An AE was considered serious if it was fatal; life-threatening; persistently or significantly disabling or incapacitating; required in-patient hospitalization or prolonged hospitalization; a congenital anomaly/birth defect; or other medically significant event that, based upon appropriate medical judgment, may have jeopardized the subject and may have required medical or surgical intervention.
Additional information about Adverse Events can be found in the Adverse Event section.
Secondary Outcome Measures
Change From Baseline in Clinical Global Impression Severity of Illness (CGI-S) Score
The rater or investigator answered the following question:
"Considering your total clinical experience with this particular population, how mentally ill is the patient at this time?" Response choices included: 0=not assessed; 1=normal (not at all ill); 2=borderline mentally ill; 3=mildly ill; 4=moderately ill; 5=markedly ill; 6=severely ill; 7=among the most extremely ill patients.

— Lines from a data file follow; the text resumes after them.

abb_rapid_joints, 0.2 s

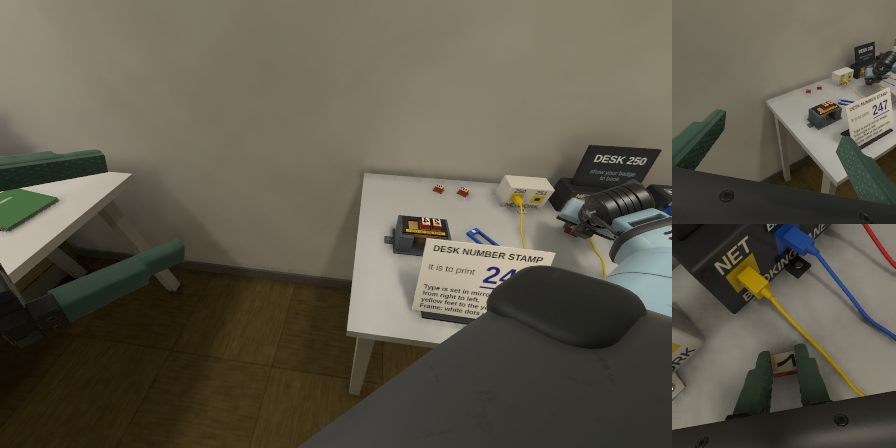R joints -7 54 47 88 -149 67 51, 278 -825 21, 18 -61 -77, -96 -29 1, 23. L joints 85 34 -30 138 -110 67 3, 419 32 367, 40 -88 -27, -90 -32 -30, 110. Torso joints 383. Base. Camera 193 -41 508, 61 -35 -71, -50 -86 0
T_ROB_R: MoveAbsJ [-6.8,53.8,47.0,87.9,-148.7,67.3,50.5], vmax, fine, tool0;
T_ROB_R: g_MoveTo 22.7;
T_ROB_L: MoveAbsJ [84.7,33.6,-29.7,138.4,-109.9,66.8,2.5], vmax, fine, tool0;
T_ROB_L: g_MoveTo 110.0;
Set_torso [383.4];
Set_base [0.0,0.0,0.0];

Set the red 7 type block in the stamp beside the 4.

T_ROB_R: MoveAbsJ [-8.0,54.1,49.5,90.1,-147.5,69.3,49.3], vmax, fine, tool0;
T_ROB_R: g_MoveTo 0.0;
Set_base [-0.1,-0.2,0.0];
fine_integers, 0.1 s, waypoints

A negative change from Baseline indicated improvement
Number of Participants With Clinical Significant Laboratory Tests
Blood was collected for Fasting clinical laboratory tests (serum chemistry and hematology) at Baseline, Months 12, 24, 36, 48, 60, and 72 and were analyzed at a central laboratory.
Clinically significant values are defined as the following:
Bilirubin, total ≥ 2.0 mg/dL. Creatine phosphokinase > 500 U/L for participants 13-17 years or 3 times the upper limit of normal for participants ≥ 18 years [Reference Range (0 to 190 IU/L (females) and 0 to 235 IU/L (males)].

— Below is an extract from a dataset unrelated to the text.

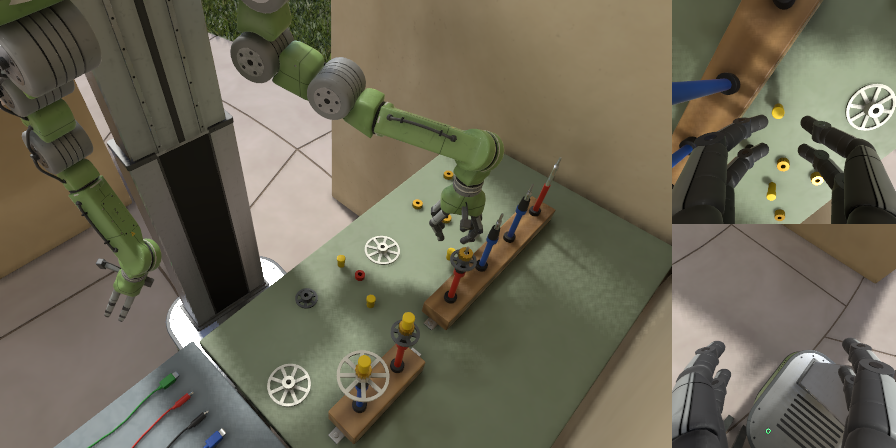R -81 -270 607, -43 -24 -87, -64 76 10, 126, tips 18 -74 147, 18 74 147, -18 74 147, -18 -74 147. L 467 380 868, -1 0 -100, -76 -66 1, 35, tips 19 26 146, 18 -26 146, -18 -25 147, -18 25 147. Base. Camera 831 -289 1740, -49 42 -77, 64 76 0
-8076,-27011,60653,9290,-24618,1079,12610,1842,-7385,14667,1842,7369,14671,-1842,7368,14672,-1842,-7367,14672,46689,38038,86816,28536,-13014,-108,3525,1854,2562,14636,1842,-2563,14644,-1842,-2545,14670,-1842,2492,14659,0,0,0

Eosinophils ≥ 10 %. Hematocrit < 30 % for participants 13-17 years old or ≥ 18 year old participants female ≤ 32 % and a 3 point decrease from baseline or male ≤ 37 % and a 3 point decrease from baseline.
Hemoglobin female ≤ 9.5 g/dL or male ≤ 11.5 g/dL. Prolactin > 1 times the upper limit of normal [Reference range: 2 to 18 ng/mL (males) and 3 to 30 ng/mL (females)].
Number of Participants With Clinically Significant Heart Rate
Heart rate was measured at Baseline and at each visit supine (lying on the back) and standing. A heart rate increase is an increase of ≥ 15 beats per minute (bpm) compared to Baseline. A heart rate decrease is a decrease of ≥ 15 bpm compared to Baseline.
Number of Participants With Clinically Significant Blood Pressure
Systolic and Diastolic blood pressure was measured at Baseline and at all visits supine (lying on the back) and standing.
Systolic increase was an increase of ≥ 20 mm Hg compared to Baseline and systolic decrease was a decrease of ≥ 20 mm Hg compared to Baseline.
A diastolic increase was an increase of ≥ 15 mm Hg compared to Baseline and a diastolic decrease was a decrease of ≥ 15 mm Hg compared to Baseline.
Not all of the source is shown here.